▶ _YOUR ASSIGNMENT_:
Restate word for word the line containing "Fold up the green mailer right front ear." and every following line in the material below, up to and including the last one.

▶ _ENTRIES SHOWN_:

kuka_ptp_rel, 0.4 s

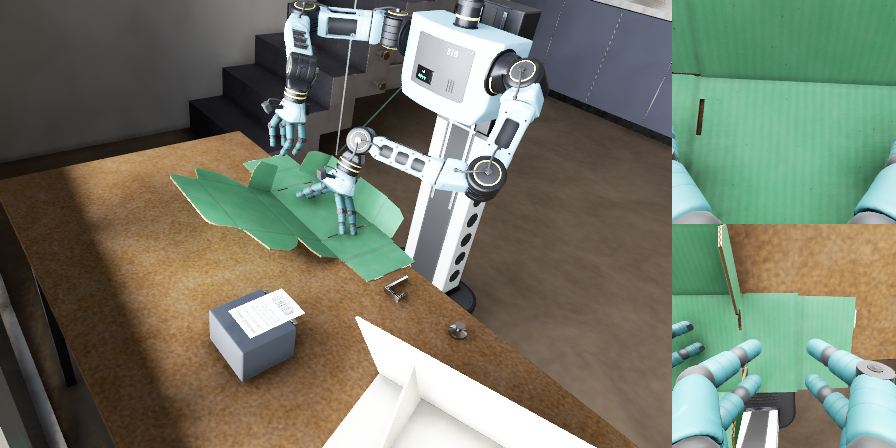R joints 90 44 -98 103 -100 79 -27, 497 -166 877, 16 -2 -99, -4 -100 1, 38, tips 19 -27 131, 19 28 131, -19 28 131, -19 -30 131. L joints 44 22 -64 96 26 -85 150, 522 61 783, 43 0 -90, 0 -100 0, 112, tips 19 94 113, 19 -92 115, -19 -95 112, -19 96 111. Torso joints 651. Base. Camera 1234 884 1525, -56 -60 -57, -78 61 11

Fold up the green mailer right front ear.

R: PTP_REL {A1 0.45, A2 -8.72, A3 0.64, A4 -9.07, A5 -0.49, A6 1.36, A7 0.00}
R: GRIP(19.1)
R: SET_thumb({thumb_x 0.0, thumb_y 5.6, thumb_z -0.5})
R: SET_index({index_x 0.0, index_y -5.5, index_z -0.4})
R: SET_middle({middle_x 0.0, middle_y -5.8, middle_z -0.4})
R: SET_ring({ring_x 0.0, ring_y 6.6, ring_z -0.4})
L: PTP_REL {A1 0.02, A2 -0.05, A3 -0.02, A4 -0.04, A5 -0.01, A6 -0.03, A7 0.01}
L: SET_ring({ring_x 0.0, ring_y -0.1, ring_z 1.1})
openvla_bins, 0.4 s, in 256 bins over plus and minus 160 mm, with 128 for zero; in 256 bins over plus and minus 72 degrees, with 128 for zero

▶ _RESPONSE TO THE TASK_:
Fold up the green mailer right front ear.

R: PTP_REL {A1 0.45, A2 -8.72, A3 0.64, A4 -9.07, A5 -0.49, A6 1.36, A7 0.00}
R: GRIP(19.1)
R: SET_thumb({thumb_x 0.0, thumb_y 5.6, thumb_z -0.5})
R: SET_index({index_x 0.0, index_y -5.5, index_z -0.4})
R: SET_middle({middle_x 0.0, middle_y -5.8, middle_z -0.4})
R: SET_ring({ring_x 0.0, ring_y 6.6, ring_z -0.4})
L: PTP_REL {A1 0.02, A2 -0.05, A3 -0.02, A4 -0.04, A5 -0.01, A6 -0.03, A7 0.01}
L: SET_ring({ring_x 0.0, ring_y -0.1, ring_z 1.1})
openvla_bins, 0.4 s, in 256 bins over plus and minus 160 mm, with 128 for zero; in 256 bins over plus and minus 72 degrees, with 128 for zero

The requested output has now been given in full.